A movie linked the word “madness” with “reefer” back when the push for marijuana prohibition began.
However, knowing what we know about marijuana and methamphetamine…
Methamphetamine seems like a more insane choice when comparing the two drugs.
This drug is highly addictive and harmful to the body in many ways.
Negative effects that drivers could experience include:
- Decreased feelings of hunger lead to extreme weight loss
- A false sense of well-being and energy causes users to push themselves beyond their limits
- Disturbed sleep patterns
- Increased aggressiveness and irritability
Furthermore, the body builds up a tolerance to the drug putting users at increased risk of overdose due to taking larger and larger doses.
A little good news
Even though over 21,000 drug and alcohol violations have been logged so far, the number reflects less than half of a percent of all CDL drivers. That’s according to Sean Garney, vice president of Scopelitis Transportation Consulting. He revealed the stat in an interview with Transport Topics shortly after the Clearinghouse violations report came out.
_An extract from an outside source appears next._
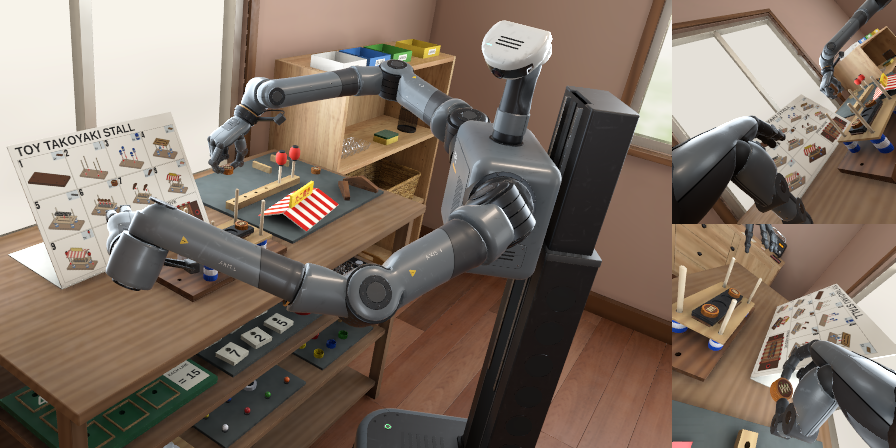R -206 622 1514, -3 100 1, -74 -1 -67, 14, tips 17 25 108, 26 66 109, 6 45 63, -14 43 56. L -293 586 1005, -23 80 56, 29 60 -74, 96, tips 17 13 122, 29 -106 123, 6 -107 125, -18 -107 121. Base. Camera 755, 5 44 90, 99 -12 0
When you look at it in that light, it shows that the majority of drivers take their responsibility seriously. They aren’t risking the lives of others on the roadway when transporting goods across the nation. They transport our citizens from place to place with the utmost care.
For the few who choose to drive while impaired, the FMCSA Drug and Alcohol Clearinghouse is already proving to be a useful tool to combat abuse. Employers, law enforcement, and other qualified users have the ability to track Clearinghouse violations nationwide eliminating the risk of allowing a driver with a drug or alcohol problem to get behind the wheel.
Thanks to the FMCSA’s Drug and Alcohol Clearinghouse, America will keep on trucking with an increased focus on safety.